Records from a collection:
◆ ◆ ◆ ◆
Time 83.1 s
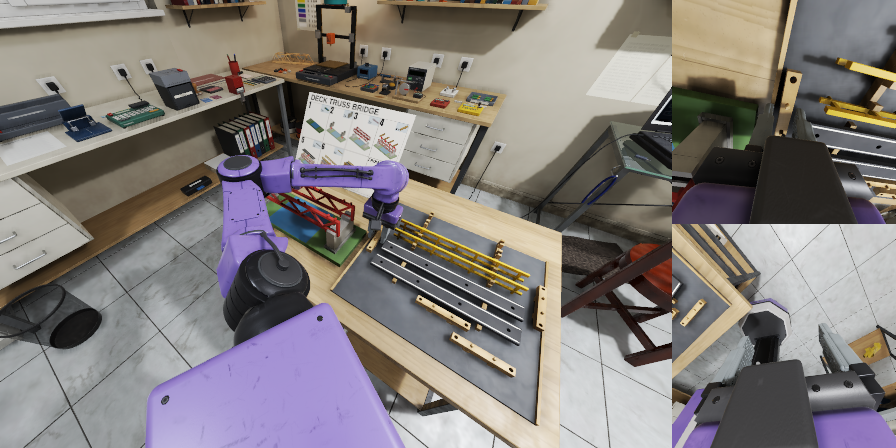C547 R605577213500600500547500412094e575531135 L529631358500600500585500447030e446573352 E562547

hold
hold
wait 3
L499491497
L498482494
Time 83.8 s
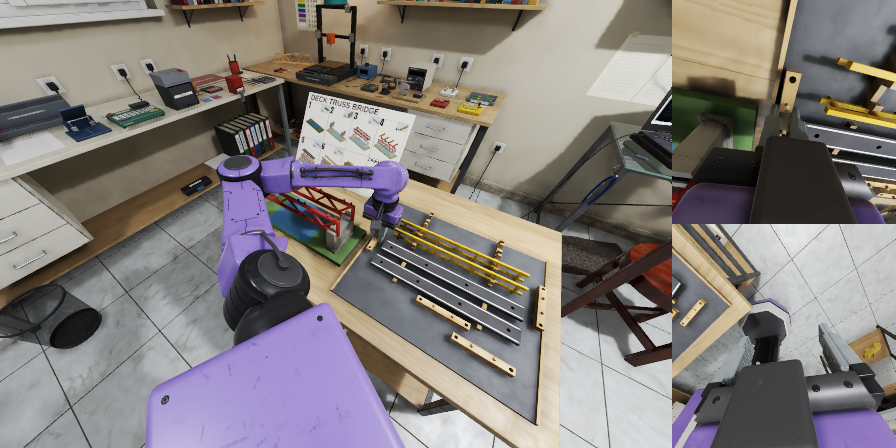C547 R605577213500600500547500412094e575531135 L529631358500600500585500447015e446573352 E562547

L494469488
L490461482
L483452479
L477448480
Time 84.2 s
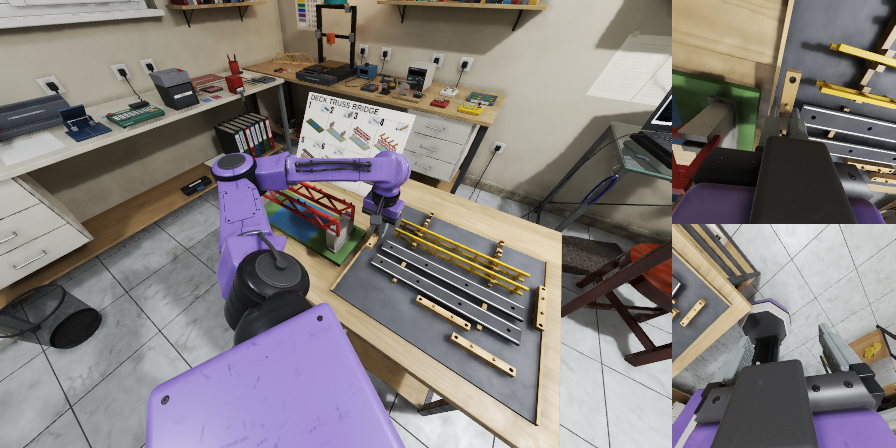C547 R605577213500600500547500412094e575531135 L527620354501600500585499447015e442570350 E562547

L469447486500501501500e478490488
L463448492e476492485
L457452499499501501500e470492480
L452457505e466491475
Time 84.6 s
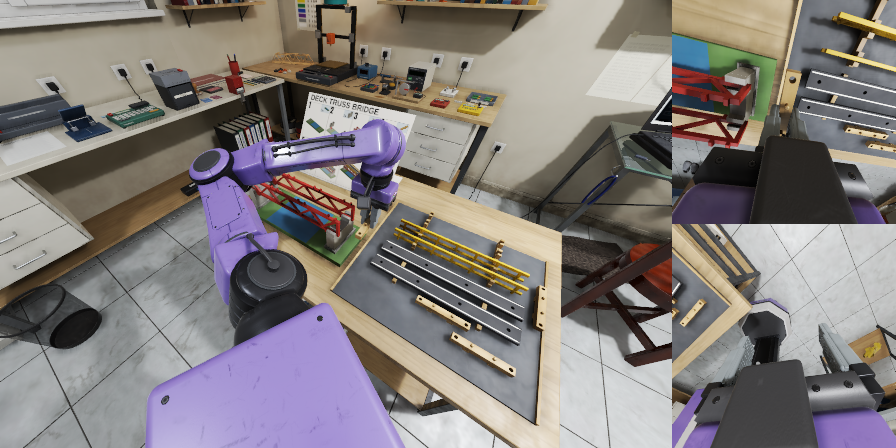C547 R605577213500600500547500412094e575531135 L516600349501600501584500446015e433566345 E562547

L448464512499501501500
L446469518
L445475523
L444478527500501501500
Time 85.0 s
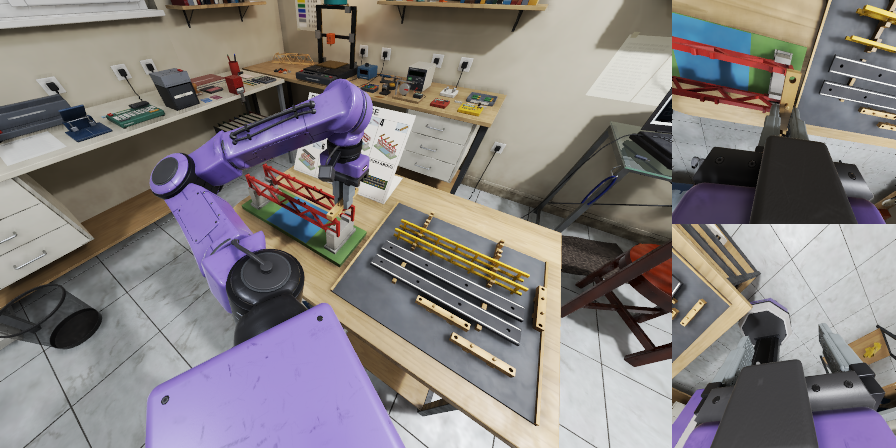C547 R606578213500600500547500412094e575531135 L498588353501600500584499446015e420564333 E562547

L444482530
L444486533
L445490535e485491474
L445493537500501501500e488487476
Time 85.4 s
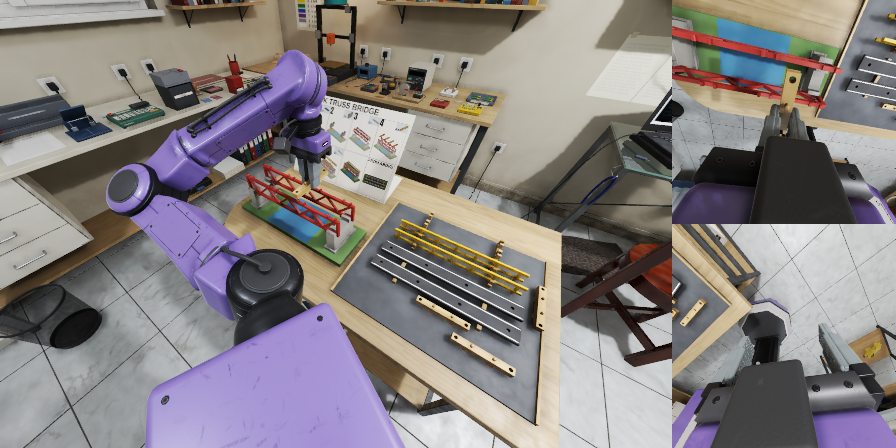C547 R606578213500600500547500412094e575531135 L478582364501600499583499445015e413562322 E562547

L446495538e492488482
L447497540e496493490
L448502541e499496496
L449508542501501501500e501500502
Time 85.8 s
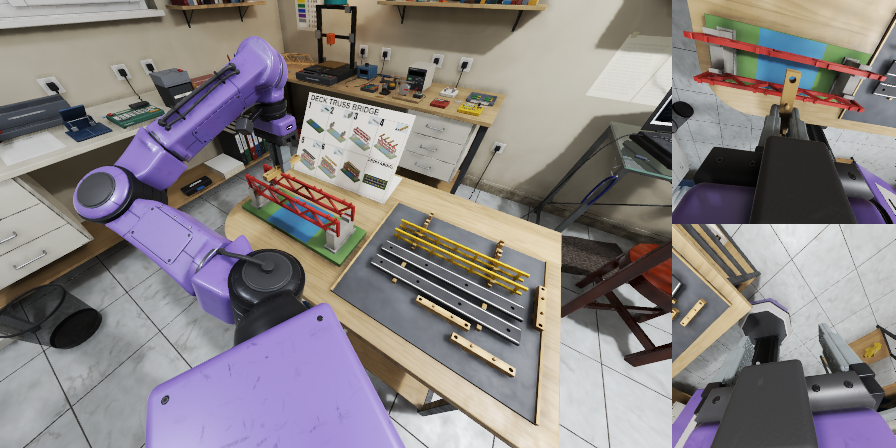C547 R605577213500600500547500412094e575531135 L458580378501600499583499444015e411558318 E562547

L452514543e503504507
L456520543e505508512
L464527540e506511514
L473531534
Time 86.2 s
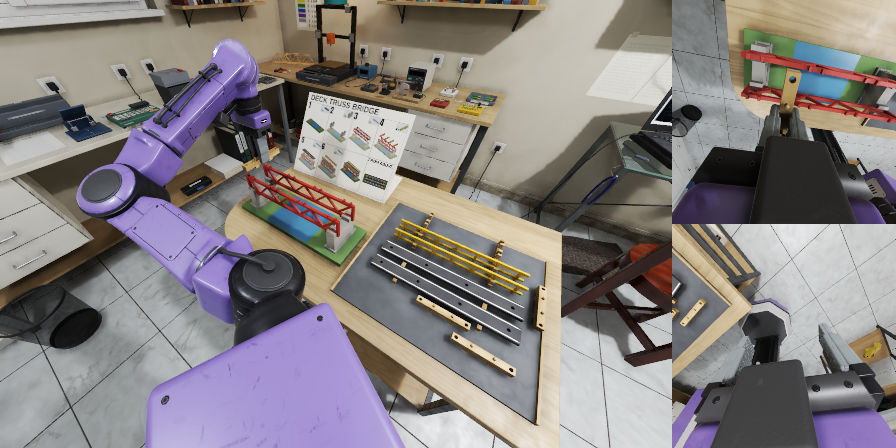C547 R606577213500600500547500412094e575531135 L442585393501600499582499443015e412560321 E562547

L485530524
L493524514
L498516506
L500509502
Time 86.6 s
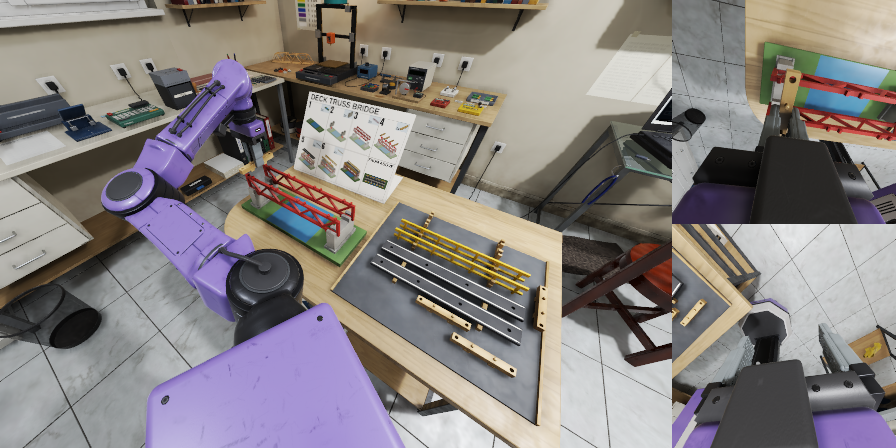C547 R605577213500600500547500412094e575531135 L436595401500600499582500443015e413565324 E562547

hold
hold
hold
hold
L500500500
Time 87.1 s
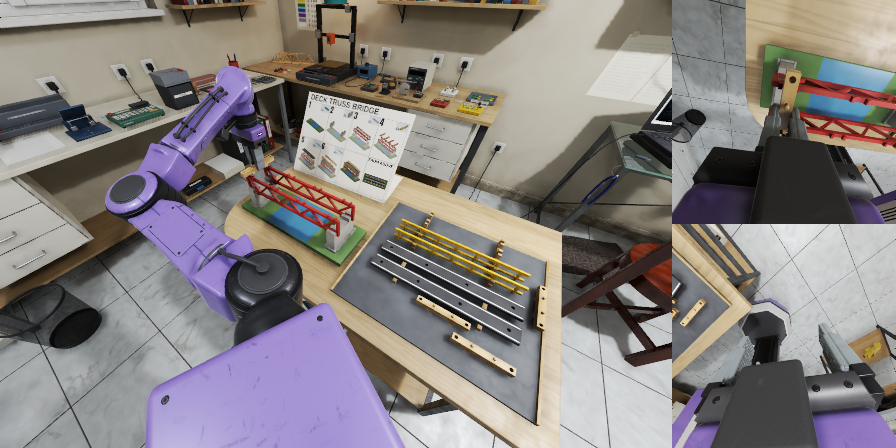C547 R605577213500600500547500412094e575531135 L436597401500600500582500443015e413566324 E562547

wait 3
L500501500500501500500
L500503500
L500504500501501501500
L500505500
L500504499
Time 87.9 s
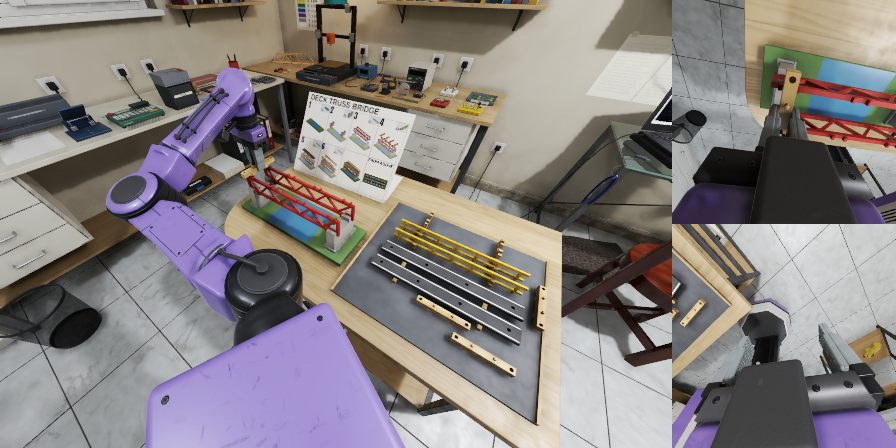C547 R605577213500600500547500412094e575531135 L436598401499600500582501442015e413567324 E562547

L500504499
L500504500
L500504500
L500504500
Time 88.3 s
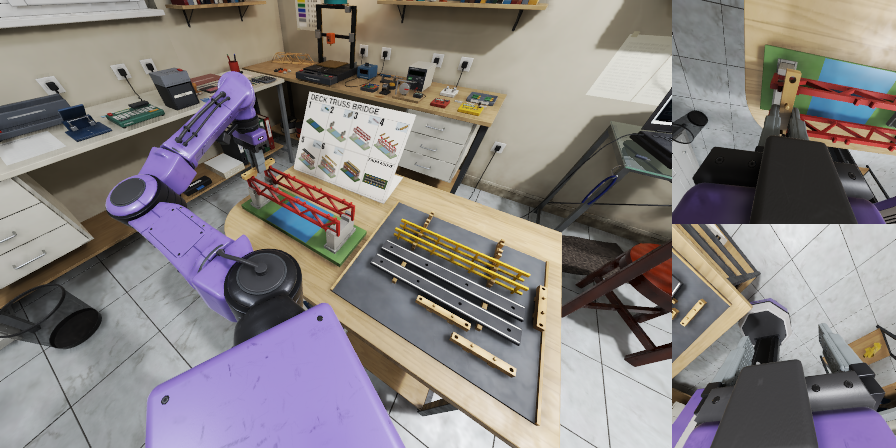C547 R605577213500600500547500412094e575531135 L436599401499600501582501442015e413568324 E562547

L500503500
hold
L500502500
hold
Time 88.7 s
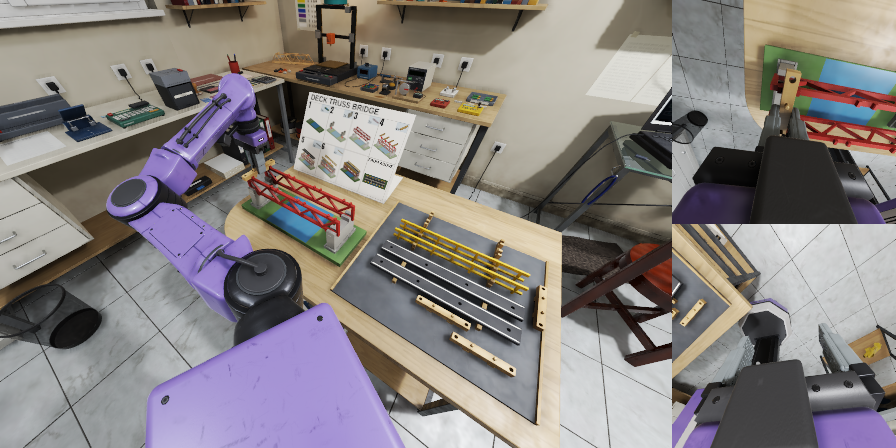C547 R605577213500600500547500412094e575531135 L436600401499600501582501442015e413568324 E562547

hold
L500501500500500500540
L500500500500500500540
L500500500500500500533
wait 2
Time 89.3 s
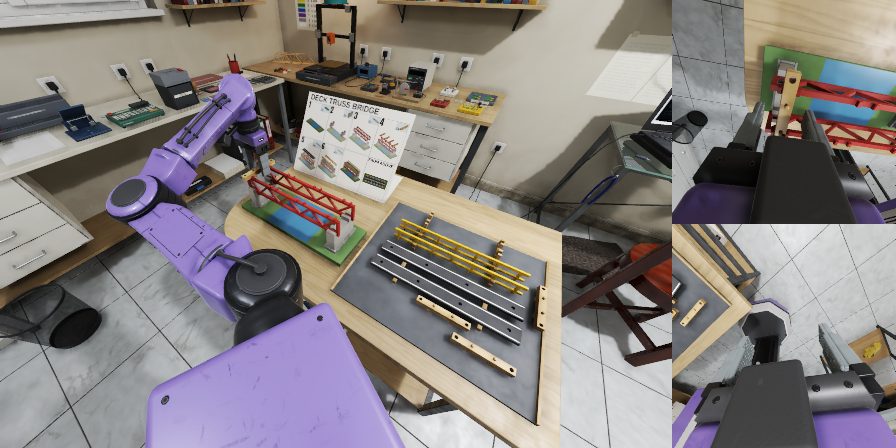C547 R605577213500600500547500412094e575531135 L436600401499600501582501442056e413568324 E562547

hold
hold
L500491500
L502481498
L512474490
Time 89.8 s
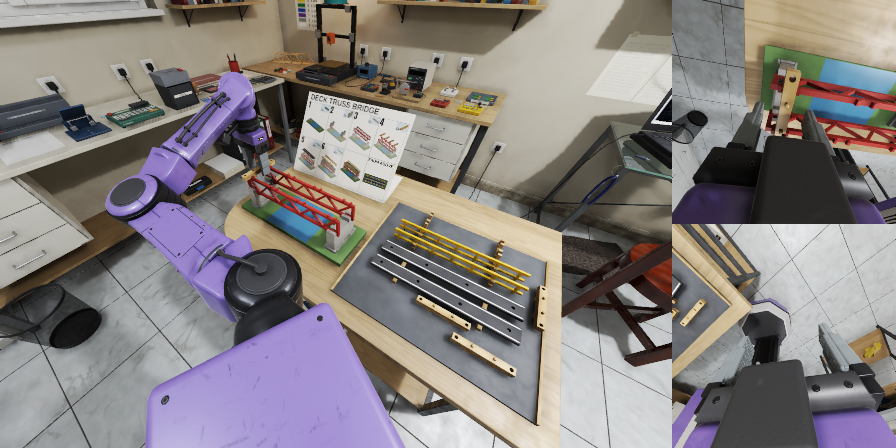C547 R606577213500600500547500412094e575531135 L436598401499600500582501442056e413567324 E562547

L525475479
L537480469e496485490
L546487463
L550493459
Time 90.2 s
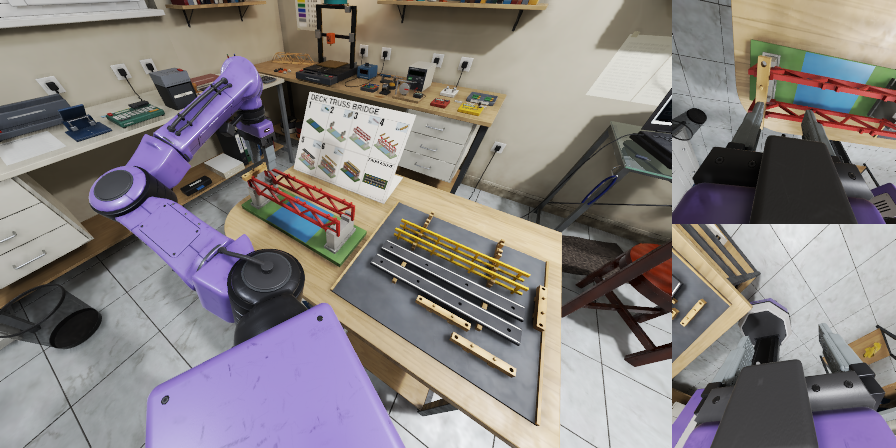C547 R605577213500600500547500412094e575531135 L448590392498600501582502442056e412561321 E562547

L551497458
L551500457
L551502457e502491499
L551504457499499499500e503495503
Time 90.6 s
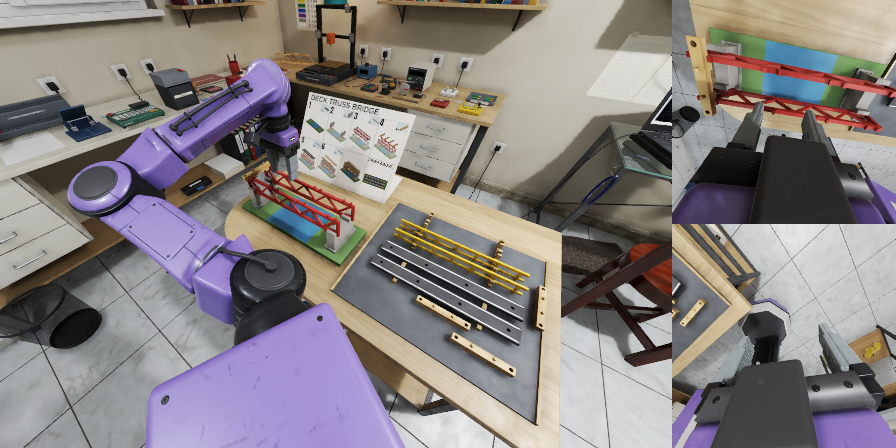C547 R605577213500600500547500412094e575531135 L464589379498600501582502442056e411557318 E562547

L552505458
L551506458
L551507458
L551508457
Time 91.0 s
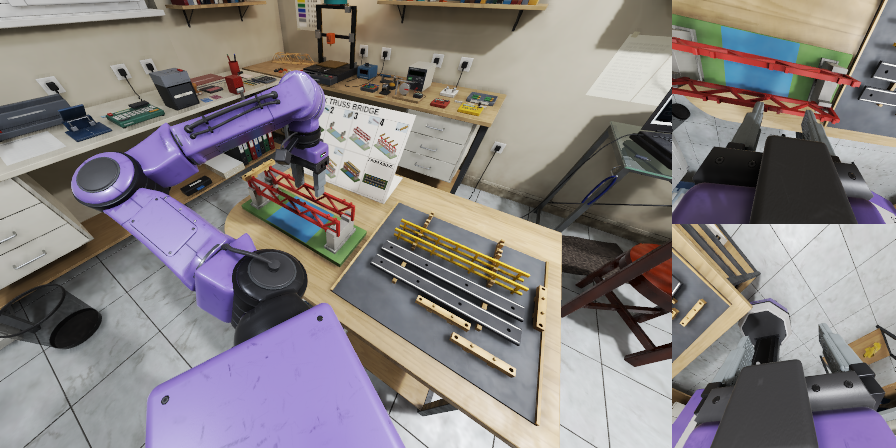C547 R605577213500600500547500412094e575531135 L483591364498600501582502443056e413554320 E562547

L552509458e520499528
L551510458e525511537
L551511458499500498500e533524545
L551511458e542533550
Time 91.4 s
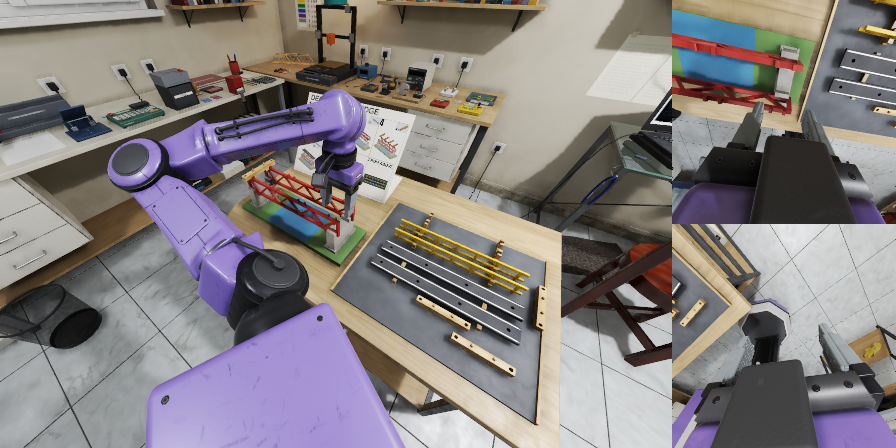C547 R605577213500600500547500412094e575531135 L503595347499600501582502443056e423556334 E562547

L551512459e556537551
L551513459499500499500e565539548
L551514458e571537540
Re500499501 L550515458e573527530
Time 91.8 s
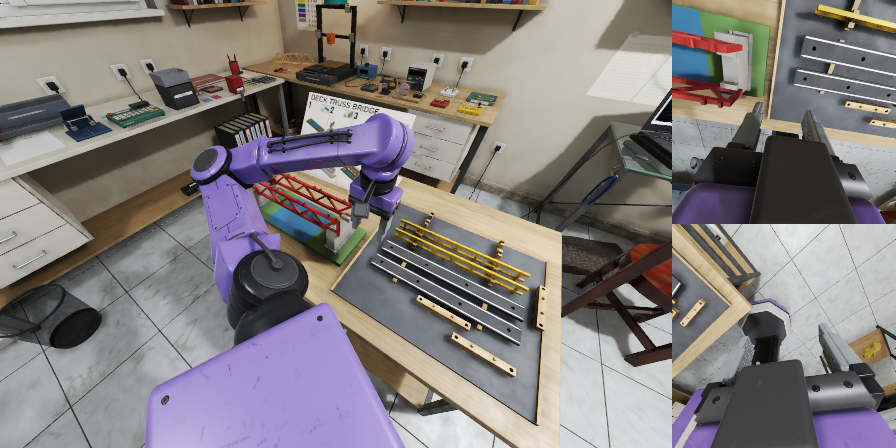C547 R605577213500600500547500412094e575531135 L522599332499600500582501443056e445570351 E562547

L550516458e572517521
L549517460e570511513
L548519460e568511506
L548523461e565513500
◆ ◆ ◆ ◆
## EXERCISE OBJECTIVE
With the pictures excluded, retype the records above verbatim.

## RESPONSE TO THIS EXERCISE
Time 83.1 s
C547 R605577213500600500547500412094e575531135 L529631358500600500585500447030e446573352 E562547

hold
hold
wait 3
L499491497
L498482494
Time 83.8 s
C547 R605577213500600500547500412094e575531135 L529631358500600500585500447015e446573352 E562547

L494469488
L490461482
L483452479
L477448480
Time 84.2 s
C547 R605577213500600500547500412094e575531135 L527620354501600500585499447015e442570350 E562547

L469447486500501501500e478490488
L463448492e476492485
L457452499499501501500e470492480
L452457505e466491475
Time 84.6 s
C547 R605577213500600500547500412094e575531135 L516600349501600501584500446015e433566345 E562547

L448464512499501501500
L446469518
L445475523
L444478527500501501500
Time 85.0 s
C547 R606578213500600500547500412094e575531135 L498588353501600500584499446015e420564333 E562547

L444482530
L444486533
L445490535e485491474
L445493537500501501500e488487476
Time 85.4 s
C547 R606578213500600500547500412094e575531135 L478582364501600499583499445015e413562322 E562547

L446495538e492488482
L447497540e496493490
L448502541e499496496
L449508542501501501500e501500502
Time 85.8 s
C547 R605577213500600500547500412094e575531135 L458580378501600499583499444015e411558318 E562547

L452514543e503504507
L456520543e505508512
L464527540e506511514
L473531534
Time 86.2 s
C547 R606577213500600500547500412094e575531135 L442585393501600499582499443015e412560321 E562547

L485530524
L493524514
L498516506
L500509502
Time 86.6 s
C547 R605577213500600500547500412094e575531135 L436595401500600499582500443015e413565324 E562547

hold
hold
hold
hold
L500500500
Time 87.1 s
C547 R605577213500600500547500412094e575531135 L436597401500600500582500443015e413566324 E562547

wait 3
L500501500500501500500
L500503500
L500504500501501501500
L500505500
L500504499
Time 87.9 s
C547 R605577213500600500547500412094e575531135 L436598401499600500582501442015e413567324 E562547

L500504499
L500504500
L500504500
L500504500
Time 88.3 s
C547 R605577213500600500547500412094e575531135 L436599401499600501582501442015e413568324 E562547

L500503500
hold
L500502500
hold
Time 88.7 s
C547 R605577213500600500547500412094e575531135 L436600401499600501582501442015e413568324 E562547

hold
L500501500500500500540
L500500500500500500540
L500500500500500500533
wait 2
Time 89.3 s
C547 R605577213500600500547500412094e575531135 L436600401499600501582501442056e413568324 E562547

hold
hold
L500491500
L502481498
L512474490
Time 89.8 s
C547 R606577213500600500547500412094e575531135 L436598401499600500582501442056e413567324 E562547

L525475479
L537480469e496485490
L546487463
L550493459
Time 90.2 s
C547 R605577213500600500547500412094e575531135 L448590392498600501582502442056e412561321 E562547

L551497458
L551500457
L551502457e502491499
L551504457499499499500e503495503
Time 90.6 s
C547 R605577213500600500547500412094e575531135 L464589379498600501582502442056e411557318 E562547

L552505458
L551506458
L551507458
L551508457
Time 91.0 s
C547 R605577213500600500547500412094e575531135 L483591364498600501582502443056e413554320 E562547

L552509458e520499528
L551510458e525511537
L551511458499500498500e533524545
L551511458e542533550
Time 91.4 s
C547 R605577213500600500547500412094e575531135 L503595347499600501582502443056e423556334 E562547

L551512459e556537551
L551513459499500499500e565539548
L551514458e571537540
Re500499501 L550515458e573527530
Time 91.8 s
C547 R605577213500600500547500412094e575531135 L522599332499600500582501443056e445570351 E562547

L550516458e572517521
L549517460e570511513
L548519460e568511506
L548523461e565513500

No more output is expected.